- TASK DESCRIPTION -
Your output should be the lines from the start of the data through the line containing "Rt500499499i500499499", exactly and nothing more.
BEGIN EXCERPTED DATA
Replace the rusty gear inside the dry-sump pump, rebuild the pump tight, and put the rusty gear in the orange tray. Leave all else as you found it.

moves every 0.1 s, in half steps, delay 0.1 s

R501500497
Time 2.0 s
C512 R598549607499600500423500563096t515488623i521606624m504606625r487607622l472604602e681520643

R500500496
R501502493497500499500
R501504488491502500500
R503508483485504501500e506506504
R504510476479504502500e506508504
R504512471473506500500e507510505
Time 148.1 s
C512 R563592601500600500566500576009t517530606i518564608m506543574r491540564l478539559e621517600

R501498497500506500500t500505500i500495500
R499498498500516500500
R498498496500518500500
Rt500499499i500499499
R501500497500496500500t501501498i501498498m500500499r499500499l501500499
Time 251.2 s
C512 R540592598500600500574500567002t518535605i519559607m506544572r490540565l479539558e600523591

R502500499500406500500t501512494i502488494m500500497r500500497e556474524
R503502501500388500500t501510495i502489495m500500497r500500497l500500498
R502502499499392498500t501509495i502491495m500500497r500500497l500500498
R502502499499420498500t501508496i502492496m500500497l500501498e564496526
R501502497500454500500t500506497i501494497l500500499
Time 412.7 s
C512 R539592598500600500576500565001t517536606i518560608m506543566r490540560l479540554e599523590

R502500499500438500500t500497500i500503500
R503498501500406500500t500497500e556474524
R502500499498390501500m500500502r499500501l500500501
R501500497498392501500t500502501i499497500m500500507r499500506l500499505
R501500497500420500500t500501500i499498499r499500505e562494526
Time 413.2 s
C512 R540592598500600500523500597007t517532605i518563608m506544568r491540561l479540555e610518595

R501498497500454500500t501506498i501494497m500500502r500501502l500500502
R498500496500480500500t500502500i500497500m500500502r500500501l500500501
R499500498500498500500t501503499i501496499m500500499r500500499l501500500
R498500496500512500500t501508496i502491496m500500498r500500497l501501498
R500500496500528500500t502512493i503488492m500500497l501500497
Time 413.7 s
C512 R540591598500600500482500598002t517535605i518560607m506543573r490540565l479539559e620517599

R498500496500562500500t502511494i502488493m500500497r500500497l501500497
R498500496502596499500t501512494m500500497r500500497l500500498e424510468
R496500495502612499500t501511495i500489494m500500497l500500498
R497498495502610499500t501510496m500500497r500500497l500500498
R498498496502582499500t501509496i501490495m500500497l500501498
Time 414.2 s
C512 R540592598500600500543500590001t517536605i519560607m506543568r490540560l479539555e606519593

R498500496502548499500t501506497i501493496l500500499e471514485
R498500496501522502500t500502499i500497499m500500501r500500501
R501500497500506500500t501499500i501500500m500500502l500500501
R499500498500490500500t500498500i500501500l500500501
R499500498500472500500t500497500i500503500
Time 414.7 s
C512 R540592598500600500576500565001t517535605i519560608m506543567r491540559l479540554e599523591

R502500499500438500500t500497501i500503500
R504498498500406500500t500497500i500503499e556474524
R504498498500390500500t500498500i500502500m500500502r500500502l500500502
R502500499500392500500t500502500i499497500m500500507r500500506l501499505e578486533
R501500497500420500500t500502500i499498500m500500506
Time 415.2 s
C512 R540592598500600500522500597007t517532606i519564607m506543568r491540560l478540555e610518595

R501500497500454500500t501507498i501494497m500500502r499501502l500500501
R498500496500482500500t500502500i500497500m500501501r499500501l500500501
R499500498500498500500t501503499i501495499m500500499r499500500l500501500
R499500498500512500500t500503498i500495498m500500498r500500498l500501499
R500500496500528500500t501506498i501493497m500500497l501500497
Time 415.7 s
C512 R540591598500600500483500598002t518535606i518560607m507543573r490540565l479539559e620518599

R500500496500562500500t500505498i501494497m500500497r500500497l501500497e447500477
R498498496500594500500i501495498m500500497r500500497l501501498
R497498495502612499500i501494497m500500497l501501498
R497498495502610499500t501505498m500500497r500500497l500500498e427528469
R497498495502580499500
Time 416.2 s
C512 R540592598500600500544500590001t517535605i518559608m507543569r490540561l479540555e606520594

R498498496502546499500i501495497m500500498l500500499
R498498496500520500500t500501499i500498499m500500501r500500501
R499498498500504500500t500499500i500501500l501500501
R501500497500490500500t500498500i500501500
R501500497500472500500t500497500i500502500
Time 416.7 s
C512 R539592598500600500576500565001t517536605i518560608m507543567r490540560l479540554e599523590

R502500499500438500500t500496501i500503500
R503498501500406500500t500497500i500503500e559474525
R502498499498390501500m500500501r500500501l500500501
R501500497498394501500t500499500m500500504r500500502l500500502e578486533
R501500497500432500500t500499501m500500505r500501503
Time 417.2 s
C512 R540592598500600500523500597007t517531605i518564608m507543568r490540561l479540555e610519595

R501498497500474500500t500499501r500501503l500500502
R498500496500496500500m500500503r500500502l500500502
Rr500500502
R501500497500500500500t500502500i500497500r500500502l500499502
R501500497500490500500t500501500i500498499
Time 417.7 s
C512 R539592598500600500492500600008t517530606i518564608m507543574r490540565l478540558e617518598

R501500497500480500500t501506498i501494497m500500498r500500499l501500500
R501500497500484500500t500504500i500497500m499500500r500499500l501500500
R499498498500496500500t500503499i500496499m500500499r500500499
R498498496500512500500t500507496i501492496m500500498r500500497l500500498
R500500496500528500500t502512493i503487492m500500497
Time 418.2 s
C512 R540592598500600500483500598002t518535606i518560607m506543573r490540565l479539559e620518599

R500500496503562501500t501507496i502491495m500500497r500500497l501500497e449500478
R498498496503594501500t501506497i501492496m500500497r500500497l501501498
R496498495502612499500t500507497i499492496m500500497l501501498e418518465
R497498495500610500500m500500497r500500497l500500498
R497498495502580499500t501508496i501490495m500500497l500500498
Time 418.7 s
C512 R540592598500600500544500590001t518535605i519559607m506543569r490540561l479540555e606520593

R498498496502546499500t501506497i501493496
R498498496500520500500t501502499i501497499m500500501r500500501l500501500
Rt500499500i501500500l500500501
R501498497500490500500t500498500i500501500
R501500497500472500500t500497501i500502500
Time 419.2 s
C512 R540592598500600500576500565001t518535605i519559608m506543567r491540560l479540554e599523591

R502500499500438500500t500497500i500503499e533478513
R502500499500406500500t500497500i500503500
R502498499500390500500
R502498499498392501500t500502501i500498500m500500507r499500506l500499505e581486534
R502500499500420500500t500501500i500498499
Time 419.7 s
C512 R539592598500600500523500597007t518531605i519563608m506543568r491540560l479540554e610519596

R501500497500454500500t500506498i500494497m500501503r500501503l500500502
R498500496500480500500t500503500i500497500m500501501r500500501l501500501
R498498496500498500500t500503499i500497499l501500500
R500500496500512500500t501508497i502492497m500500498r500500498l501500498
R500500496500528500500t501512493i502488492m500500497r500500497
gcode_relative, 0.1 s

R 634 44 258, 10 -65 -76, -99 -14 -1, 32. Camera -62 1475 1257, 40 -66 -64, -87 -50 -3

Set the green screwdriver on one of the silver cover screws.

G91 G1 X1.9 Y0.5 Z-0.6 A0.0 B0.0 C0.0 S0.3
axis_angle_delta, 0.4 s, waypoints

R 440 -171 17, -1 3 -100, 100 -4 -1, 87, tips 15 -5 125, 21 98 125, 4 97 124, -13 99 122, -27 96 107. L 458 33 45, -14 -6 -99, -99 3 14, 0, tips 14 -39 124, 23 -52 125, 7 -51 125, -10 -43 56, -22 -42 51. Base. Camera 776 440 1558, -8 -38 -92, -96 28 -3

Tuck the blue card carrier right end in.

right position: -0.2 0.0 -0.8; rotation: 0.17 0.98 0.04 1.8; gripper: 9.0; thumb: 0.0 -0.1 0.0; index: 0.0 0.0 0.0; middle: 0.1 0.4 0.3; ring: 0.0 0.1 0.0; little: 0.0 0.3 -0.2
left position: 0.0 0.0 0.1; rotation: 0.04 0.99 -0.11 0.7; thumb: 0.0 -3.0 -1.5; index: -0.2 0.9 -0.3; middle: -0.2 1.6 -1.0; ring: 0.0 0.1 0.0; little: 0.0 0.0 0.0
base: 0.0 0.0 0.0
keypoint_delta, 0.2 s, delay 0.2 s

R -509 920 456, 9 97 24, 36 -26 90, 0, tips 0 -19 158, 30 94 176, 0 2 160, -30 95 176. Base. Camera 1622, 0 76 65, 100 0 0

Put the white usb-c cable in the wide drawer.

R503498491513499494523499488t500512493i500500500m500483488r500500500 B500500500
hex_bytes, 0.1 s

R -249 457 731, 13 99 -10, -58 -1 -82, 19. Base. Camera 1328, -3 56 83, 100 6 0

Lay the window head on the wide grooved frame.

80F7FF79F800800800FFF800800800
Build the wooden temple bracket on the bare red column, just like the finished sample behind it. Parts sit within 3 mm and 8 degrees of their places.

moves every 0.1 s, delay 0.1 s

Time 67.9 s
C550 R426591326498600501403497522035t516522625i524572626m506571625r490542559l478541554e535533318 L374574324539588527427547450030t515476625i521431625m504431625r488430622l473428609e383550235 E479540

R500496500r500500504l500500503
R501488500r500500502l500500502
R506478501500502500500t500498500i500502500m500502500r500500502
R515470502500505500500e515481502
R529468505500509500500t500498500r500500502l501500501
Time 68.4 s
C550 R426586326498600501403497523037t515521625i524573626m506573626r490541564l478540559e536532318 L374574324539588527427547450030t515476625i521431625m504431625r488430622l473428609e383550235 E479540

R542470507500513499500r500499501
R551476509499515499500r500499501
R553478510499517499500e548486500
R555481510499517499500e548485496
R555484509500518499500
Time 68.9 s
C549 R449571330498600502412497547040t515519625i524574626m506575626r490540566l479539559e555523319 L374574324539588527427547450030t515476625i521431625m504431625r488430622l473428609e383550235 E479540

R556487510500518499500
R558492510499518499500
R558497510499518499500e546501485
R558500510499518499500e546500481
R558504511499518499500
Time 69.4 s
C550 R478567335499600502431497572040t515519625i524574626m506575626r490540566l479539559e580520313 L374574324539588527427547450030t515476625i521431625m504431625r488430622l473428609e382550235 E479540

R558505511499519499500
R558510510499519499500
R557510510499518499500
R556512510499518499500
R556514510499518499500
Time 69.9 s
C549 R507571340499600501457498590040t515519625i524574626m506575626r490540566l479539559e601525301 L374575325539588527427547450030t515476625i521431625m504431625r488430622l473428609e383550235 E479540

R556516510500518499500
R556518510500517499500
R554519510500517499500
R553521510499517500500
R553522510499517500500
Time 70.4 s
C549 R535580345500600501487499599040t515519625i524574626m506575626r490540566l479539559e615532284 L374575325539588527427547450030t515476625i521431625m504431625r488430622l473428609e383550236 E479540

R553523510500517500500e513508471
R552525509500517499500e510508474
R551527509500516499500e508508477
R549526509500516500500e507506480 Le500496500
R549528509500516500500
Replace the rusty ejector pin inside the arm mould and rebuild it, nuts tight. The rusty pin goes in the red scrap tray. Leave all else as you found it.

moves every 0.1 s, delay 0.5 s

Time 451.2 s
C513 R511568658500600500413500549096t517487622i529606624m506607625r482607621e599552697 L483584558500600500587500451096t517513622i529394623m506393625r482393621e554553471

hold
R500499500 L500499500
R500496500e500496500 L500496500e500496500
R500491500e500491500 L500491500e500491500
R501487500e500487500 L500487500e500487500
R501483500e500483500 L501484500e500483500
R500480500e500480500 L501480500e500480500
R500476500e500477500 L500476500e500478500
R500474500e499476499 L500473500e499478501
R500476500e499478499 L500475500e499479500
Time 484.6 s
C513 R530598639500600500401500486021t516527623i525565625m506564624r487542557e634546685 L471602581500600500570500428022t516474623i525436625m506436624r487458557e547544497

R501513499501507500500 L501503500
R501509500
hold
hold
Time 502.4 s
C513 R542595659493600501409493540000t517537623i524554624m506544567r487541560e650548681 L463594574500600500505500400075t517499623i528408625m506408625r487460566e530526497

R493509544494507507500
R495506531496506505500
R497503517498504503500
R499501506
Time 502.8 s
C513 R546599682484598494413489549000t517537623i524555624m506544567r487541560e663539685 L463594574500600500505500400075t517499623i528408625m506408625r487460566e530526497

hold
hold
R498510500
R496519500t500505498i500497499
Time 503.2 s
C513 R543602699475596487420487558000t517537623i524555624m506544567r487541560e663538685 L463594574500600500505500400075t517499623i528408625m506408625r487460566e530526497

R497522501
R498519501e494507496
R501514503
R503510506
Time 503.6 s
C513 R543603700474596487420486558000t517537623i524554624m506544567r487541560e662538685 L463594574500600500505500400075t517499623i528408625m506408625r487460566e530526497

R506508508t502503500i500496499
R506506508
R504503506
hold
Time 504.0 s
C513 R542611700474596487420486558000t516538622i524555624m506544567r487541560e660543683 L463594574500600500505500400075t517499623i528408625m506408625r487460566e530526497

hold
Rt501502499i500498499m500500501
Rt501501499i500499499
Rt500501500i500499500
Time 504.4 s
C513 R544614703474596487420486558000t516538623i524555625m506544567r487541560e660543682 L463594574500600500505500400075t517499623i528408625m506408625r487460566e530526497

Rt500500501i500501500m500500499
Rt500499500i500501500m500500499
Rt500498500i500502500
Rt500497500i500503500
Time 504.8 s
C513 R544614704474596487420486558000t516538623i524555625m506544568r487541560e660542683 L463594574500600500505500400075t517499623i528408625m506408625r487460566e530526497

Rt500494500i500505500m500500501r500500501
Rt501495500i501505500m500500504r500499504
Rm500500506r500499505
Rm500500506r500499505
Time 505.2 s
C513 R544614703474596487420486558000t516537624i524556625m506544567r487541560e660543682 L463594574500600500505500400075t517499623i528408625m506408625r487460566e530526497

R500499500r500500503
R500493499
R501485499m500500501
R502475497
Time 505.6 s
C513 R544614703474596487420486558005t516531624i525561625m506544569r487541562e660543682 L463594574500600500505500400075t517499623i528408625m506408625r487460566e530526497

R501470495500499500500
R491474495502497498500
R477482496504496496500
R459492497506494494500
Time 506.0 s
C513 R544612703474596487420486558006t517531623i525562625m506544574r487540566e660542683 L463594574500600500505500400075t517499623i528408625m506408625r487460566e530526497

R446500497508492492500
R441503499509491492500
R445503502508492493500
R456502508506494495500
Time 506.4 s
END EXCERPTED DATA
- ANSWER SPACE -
Replace the rusty gear inside the dry-sump pump, rebuild the pump tight, and put the rusty gear in the orange tray. Leave all else as you found it.

moves every 0.1 s, in half steps, delay 0.1 s

R501500497
Time 2.0 s
C512 R598549607499600500423500563096t515488623i521606624m504606625r487607622l472604602e681520643

R500500496
R501502493497500499500
R501504488491502500500
R503508483485504501500e506506504
R504510476479504502500e506508504
R504512471473506500500e507510505
Time 148.1 s
C512 R563592601500600500566500576009t517530606i518564608m506543574r491540564l478539559e621517600

R501498497500506500500t500505500i500495500
R499498498500516500500
R498498496500518500500
Rt500499499i500499499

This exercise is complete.